Эстебан гулко расхохотался. А потом не спеша протянул руку, сдернул с Анжеликиного плеча блузку и жадно впился в молочно-матовую кожу.
Боль заставила ее охнуть и дернуться – но грубые руки по-прежнему держали ее в плену. Гарет машинально рванулся вперед, но его остановил злобный окрик:
– Нет! Ни с места! Анжелика вовсе не хочет, чтобы я отпустил ее сегодня – верно, шлюшка? Ведь боль только усиливает наслаждение. Уж я непременно постараюсь завести тебя так, чтобы ты тряслась от желания и умоляла меня сделать это еще и еще!
Гарет не стал дожидаться ответа Анжелики. С отчаянной решимостью он рванулся вперед, и тогда Эстебан выхватил что-то из-за голенища. Тускло сверкнувшая в сумерках сталь остановила Гарета, а Эстебан прошипел:
– Нет, Гарет! Я не хотел никому пускать кровь этой ночью, но если ты не остановишься, пожалуй, придется! Вы оба этого заслужили, и мне наплевать, чья именно кровь сейчас прольется: твоя или шлюхина!
Гарет поглядел на помертвевшее лицо Анжелики. А Эстебан злорадно рассмеялся, увидев, как соперник сделал шаг назад.
– Анжелика… надо же, какой контраст между именем и теми чувствами, которые ты будишь в людях! – Эстебан рывком притянул девушку к себе. – Зато это имя очень подходит к ее ангельскому лицу… Она прекрасна, как ангел… Ангел из преисподней!

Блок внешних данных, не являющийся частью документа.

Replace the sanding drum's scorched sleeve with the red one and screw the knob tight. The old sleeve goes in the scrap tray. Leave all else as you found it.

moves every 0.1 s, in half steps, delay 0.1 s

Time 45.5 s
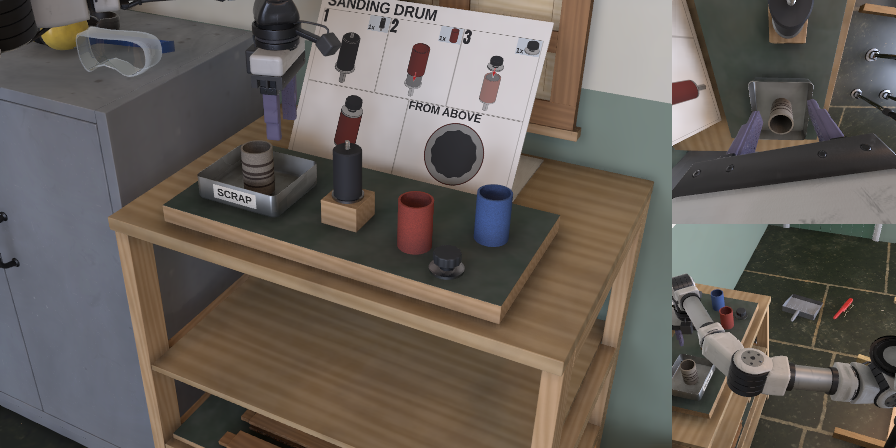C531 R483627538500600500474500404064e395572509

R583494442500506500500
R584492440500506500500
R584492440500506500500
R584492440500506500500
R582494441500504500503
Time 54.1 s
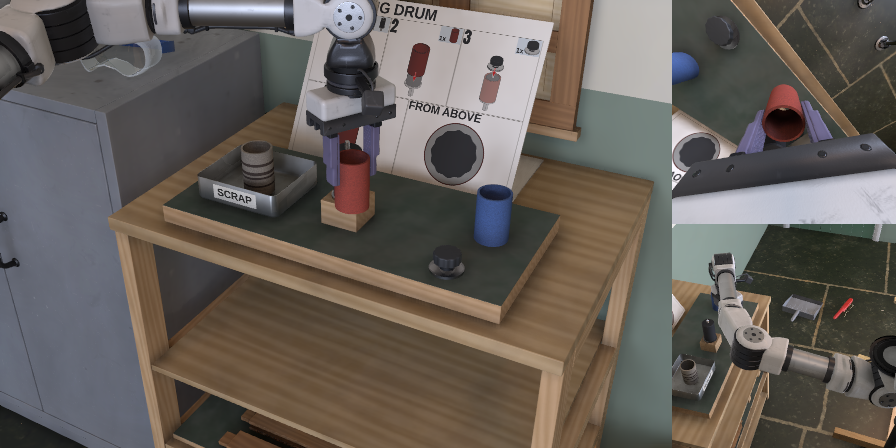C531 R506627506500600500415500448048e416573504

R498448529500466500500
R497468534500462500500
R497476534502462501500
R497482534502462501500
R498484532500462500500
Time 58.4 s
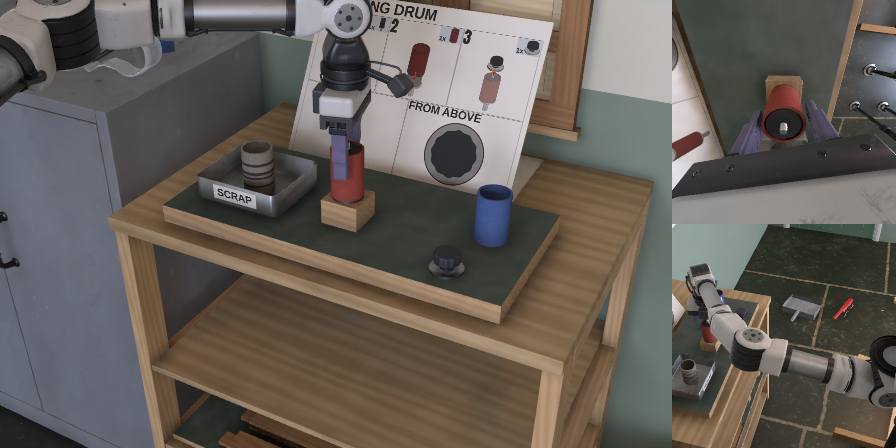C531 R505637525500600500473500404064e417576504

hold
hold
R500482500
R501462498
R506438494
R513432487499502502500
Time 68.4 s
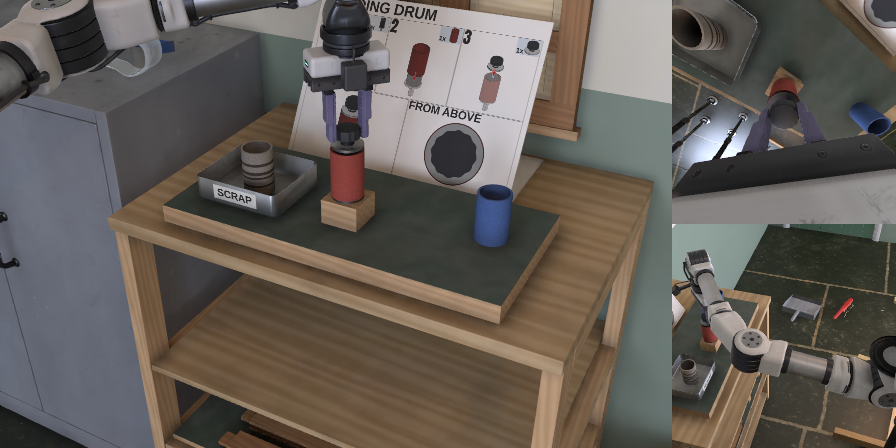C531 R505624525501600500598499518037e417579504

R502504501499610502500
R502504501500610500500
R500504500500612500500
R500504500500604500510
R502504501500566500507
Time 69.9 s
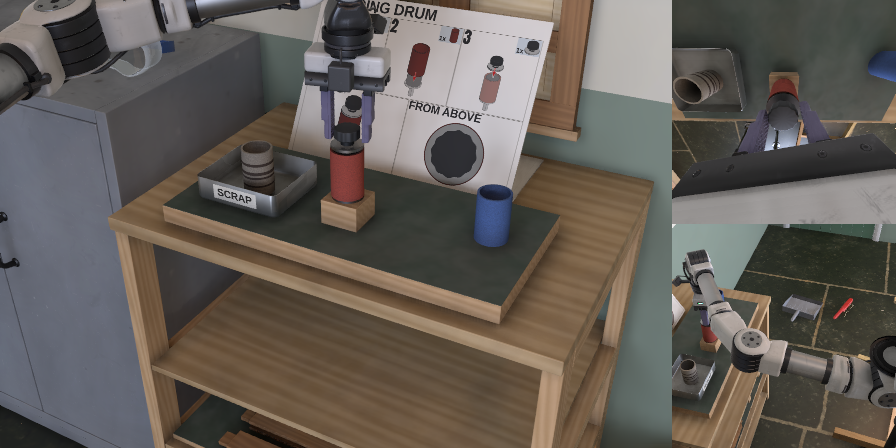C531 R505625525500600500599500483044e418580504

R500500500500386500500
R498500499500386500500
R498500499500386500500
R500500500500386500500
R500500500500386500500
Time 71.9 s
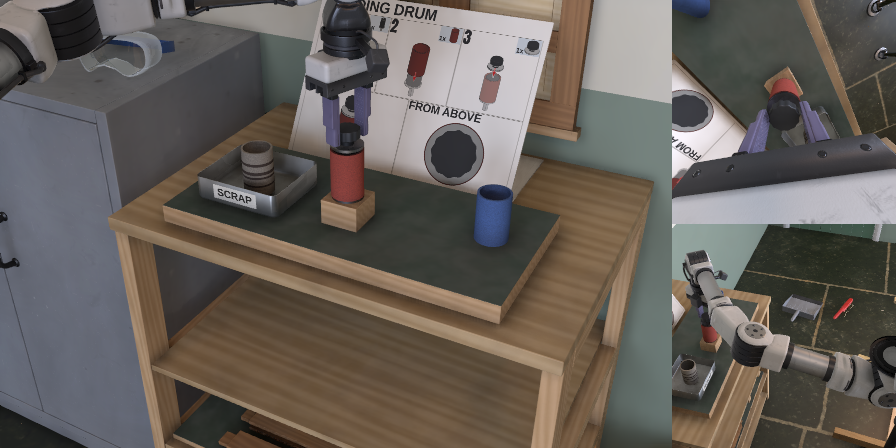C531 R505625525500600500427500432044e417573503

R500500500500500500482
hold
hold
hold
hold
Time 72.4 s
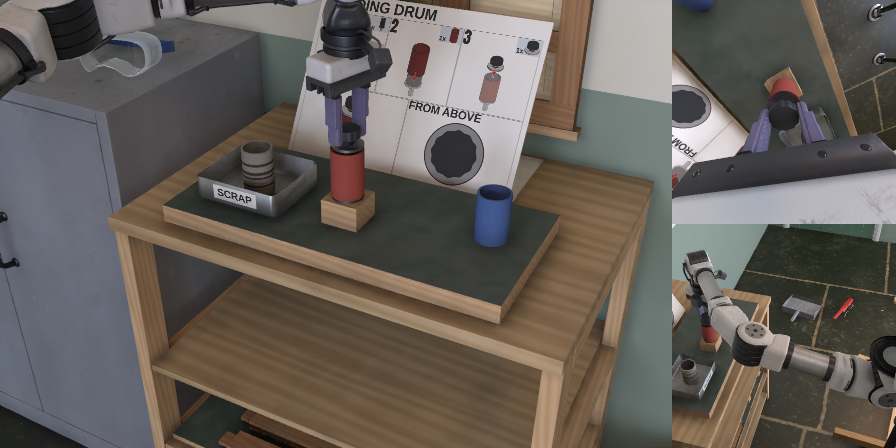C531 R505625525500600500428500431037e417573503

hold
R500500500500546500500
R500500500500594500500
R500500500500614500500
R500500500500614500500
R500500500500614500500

Анжелика уже не в силах была сдержать дрожь. Эстебан, наслаждаясь ее ужасом, вертел свой кинжал так и этак и улыбался все шире:
– Видел, как шлюшке неймется отведать моей любви, Гарет? Ну ничего, я скоро успокою тебя. Потерпи, малышка. Но сначала скажи Гарету, что принадлежишь только мне! Скажи сама. что решила служить мне, только мне… – И он так заломил ей руку, что Анжелика застонала. Гарет снова дернулся вперед, и Эстебан угрожающе взмахнул кинжалом: – Говори, Анжелика…
Кое-как поборов порожденное ужасом оцепенение, Анжелика глянула в горевшие безумием глаза Эстебана и промолвила, презирая себя:
– Я… я дала дону Эстебану обещание, что буду… буду…
– Ну давай, Анжелика, скажи ему, как ты будешь мне служить?
– Служить ему верой и правдой…
– Тебе следует выражаться более убедительно, Анжелика, – прорычал Эстебан, еще сильнее выворачивая ей руку. – Гарет должен знать, как именно ты…
Он умолк на полуслове и насторожился: послышался какой-то звук. Вскоре на противоположном конце тропинки мелькнул свет фонаря и раздался негромкий голос дойны Терезы:
– Эстебан, милый, ты здесь? – Тут возле нее возник еще чей-то силуэт. – Энрике, я уверена, что Эстебан просто пошел прогуляться. Тебе не о чем беспокоиться.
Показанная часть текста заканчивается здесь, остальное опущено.